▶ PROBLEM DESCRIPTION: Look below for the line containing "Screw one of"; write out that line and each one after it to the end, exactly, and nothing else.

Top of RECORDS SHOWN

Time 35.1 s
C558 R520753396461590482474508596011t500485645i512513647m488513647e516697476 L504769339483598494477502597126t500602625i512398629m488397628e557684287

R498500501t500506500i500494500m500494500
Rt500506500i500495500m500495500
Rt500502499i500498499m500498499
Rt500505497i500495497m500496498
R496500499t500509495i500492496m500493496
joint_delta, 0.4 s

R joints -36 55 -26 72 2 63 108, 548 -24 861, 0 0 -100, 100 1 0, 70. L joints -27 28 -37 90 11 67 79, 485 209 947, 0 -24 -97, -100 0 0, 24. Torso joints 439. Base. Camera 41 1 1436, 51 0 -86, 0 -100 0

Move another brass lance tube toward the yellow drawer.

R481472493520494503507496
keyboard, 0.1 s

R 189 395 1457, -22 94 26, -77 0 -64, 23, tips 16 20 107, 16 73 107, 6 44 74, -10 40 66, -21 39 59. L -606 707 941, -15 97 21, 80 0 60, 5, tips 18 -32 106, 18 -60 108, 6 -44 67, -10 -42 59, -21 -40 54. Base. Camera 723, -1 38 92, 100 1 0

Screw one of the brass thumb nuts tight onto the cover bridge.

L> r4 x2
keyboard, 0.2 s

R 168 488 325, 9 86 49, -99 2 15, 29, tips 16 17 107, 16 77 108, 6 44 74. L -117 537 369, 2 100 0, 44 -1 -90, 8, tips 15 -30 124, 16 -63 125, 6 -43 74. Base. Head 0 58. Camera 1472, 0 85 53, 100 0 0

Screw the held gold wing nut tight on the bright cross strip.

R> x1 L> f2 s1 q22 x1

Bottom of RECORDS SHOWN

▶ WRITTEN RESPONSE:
Screw one of the brass thumb nuts tight onto the cover bridge.

L> r4 x2
keyboard, 0.2 s

R 168 488 325, 9 86 49, -99 2 15, 29, tips 16 17 107, 16 77 108, 6 44 74. L -117 537 369, 2 100 0, 44 -1 -90, 8, tips 15 -30 124, 16 -63 125, 6 -43 74. Base. Head 0 58. Camera 1472, 0 85 53, 100 0 0

Screw the held gold wing nut tight on the bright cross strip.

R> x1 L> f2 s1 q22 x1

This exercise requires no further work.